The downsampling/upsampling methods can be found below.
#Balanced dataset, downsampled
trainset <- downSample(trainset,trainset$diagnosis)
View(trainset)
table(trainset$diagnosis)
#Balanced dataset, upsampled
trainset <- upSample(trainset_original,trainset_original$diagnosis)
View(trainset)
table(trainset$diagnosis)
After generating the various balanced datasets, we repeated the above process of building the 3 models and compared the results:
Overall Evaluation
We can see that models that used data that was upsampled generally did better than downsampled data. This is likely due to the dataset being very small. Even a few sets of data being downsampled was relatively more significant information loss for the models.

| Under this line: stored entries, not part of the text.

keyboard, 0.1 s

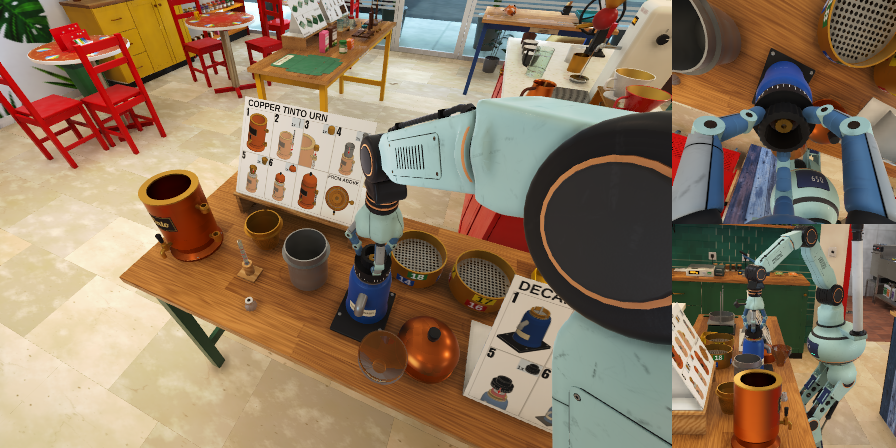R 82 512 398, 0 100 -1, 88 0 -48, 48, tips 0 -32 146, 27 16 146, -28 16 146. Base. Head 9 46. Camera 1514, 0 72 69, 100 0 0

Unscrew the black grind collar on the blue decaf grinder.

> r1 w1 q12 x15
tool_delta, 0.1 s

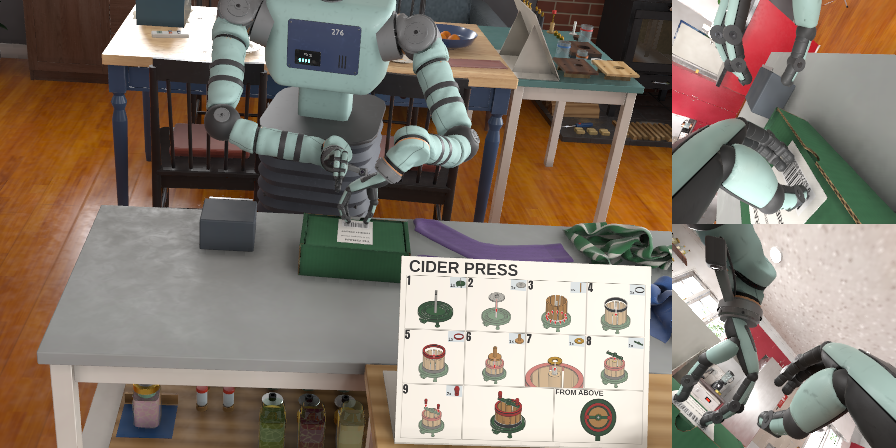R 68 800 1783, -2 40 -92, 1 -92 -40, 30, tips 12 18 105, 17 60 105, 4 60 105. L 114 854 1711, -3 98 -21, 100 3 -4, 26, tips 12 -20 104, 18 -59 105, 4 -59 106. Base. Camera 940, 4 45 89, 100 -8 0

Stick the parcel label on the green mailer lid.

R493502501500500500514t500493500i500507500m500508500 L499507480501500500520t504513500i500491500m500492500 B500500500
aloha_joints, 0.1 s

In the context of breast cancer diagnosis, false negatives are the most dangerous outcomes as they mean a person with cancer has gone undetected; logmodel generally had the best performance when it came to
RandomForest generally had the best performance in terms of accuracy and the various metrics.
Conclusion
This project demonstrated the importance of:
- Careful feature selection to reduce multicollinearity
- Tuning hyperparameters for tree-based models
- Handling class imbalance in medical data
- Comparing multiple models for both interpretability and accuracy
In real-world applications like cancer diagnosis, model choice and threshold tuning have life-and-death implications. Balancing recall and precision is vital.
This project shows that there is some efficacy in using ML models to diagnose breast cancer. It is also worth noting that certain features carried much of the predictive power - for example, concave.points_mean. However, the dataset is small, and it is recommended that future projects use a larger dataset for a more accurate evaluation of ML models for breast cancer diagnosis.